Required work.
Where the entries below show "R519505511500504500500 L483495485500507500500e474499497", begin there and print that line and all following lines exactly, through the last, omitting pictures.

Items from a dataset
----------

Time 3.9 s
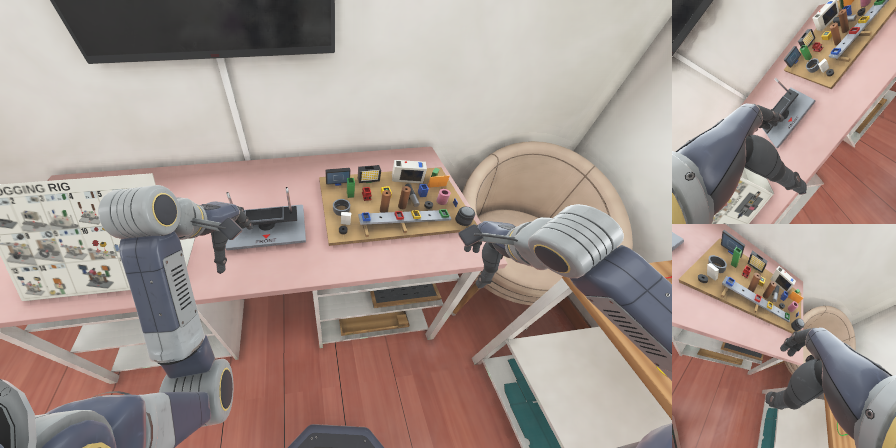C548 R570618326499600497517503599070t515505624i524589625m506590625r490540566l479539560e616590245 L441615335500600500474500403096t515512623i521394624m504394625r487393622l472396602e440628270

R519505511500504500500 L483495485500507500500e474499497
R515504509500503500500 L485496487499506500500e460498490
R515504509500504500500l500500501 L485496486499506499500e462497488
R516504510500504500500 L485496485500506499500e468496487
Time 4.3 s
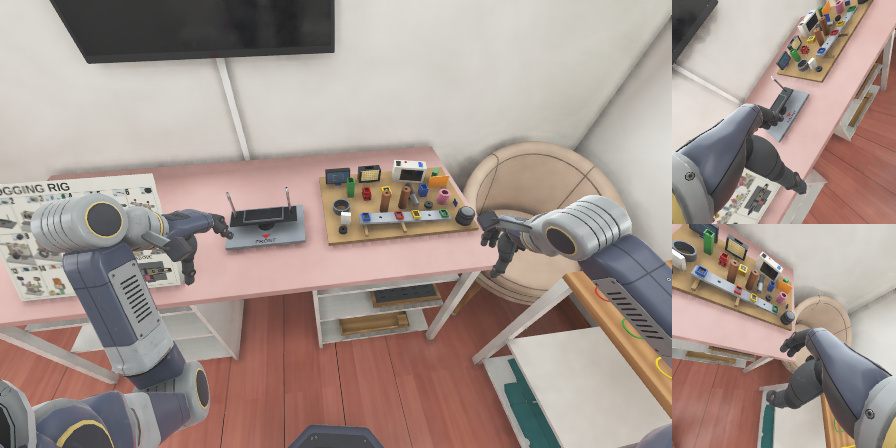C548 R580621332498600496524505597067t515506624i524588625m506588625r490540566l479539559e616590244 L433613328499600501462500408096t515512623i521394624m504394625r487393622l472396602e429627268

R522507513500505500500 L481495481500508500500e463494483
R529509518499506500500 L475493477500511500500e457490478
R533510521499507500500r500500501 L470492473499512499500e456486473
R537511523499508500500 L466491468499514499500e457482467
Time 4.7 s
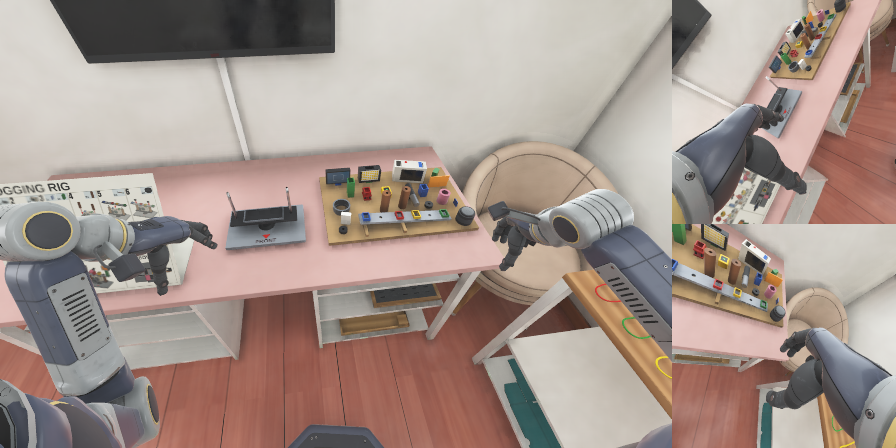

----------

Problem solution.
R519505511500504500500 L483495485500507500500e474499497
R515504509500503500500 L485496487499506500500e460498490
R515504509500504500500l500500501 L485496486499506499500e462497488
R516504510500504500500 L485496485500506499500e468496487
Time 4.3 s
C548 R580621332498600496524505597067t515506624i524588625m506588625r490540566l479539559e616590244 L433613328499600501462500408096t515512623i521394624m504394625r487393622l472396602e429627268

R522507513500505500500 L481495481500508500500e463494483
R529509518499506500500 L475493477500511500500e457490478
R533510521499507500500r500500501 L470492473499512499500e456486473
R537511523499508500500 L466491468499514499500e457482467
Time 4.7 s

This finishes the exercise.